We seemed entirely too suspicious returning to his house this late at night with our clothes and skin tainted with blood. The neighbors would undoubtedly call the cops if they saw our appearance, along with the distraught expressions sketched on our faces.

The million of intrusive thoughts of how Isaac could possibly react to this whole situation paralyzed me in fear. The ability to catch my breath and ease my accelerated heartbeat proved harder to do than I had hoped. How could Isaac see me as the same girl after he saw all of the blood and found out about what we did? Would this destroy what we had?
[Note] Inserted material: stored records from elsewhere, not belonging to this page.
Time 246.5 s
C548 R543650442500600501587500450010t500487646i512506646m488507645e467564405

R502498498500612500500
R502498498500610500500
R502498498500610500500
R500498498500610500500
Stiles flicked the engine off before he rubbed his hands over the steering wheel, fingers contracting around it, staring straight ahead through the windshield. He tapped his thumb against the top of the wheel twice. "Is Isaac on his way?"

Nervously licking my lips, I nodded my head, too scared to utter a decent reply.

His Adam's apple bobbed as he swallowed, just as apprehensive as I was at the moment. Nothing could have prepared the two of us for what we were going through. This wasn't something two teenagers were supposed to experience in high school-- or in general.

I turned my head in his direction, pressing my lips together in a thin line. "We can trust him, Stiles." I reached over to his seat, lightly squeezing his hand when I captured it in mine. "I trust him with my life. He won't say anything."

While I knew Isaac would keep this a secret, I didn't tell Stiles how I was petrified of how Isaac may react to finding out we killed someone. Would he look at me differently? Or my worst fear-- he wouldn't love me anymore.

Stiles weakly squeezed my hand back before he whispered, "We need to get inside before someone sees us." His voice was scarily monotone and empty. He grabbed the door handle with his left hand and peered at me through the darkness enclosed in his jeep. "You can use my shower. I'll use my dad's and let you borrow some clothes."

Neither of us spoke another word as we walked up to the front porch, flinching when the motion light switched by the garage. Stiles' hands shook uncontrollably as he tried to unlock the front door with his keys. I forced myself to grab the key from his hands and unlock the door.

The house was dark inside, except one single lamp in the living room. Stiles dragged himself up the stairs, leaving me behind near the door, frozen in place. I reached to lock the door until I remembered Isaac was on his way here. The Stilinski household felt as if it was swallowing my entire being as I struggled to climb up the stairs to the bathroom, desperately needing to rid myself of the blood covering my skin.

The brightness of the bathroom startled me when I turned the light on after shutting the door behind me. The reality of everything that happened tonight was a punch to the face. My emotions were tugged in every direction and I didn't know whether I wanted to cry or scream. I froze in the middle of the plush rug on the tile floor, staring at the shower curtain instead of the mirror, scared of what I might see looking back at me. The broken girl in the mirror would not be the one I wanted to see. I needed the girl who was strong and confident in nearly everything she did, who was capable of holding her head high, especially when she had her bow in hand.

The girl in the mirror was nothing like the one I used to be.

My arms rested by my sides, too weak to peel the clothes off of my body and step into the shower. My chest rapidly heaved up and down from the straggled gasps I took to keep my heart from exploding. I swallowed against the tightness in my throat, feeling like I could vomit at any given moment.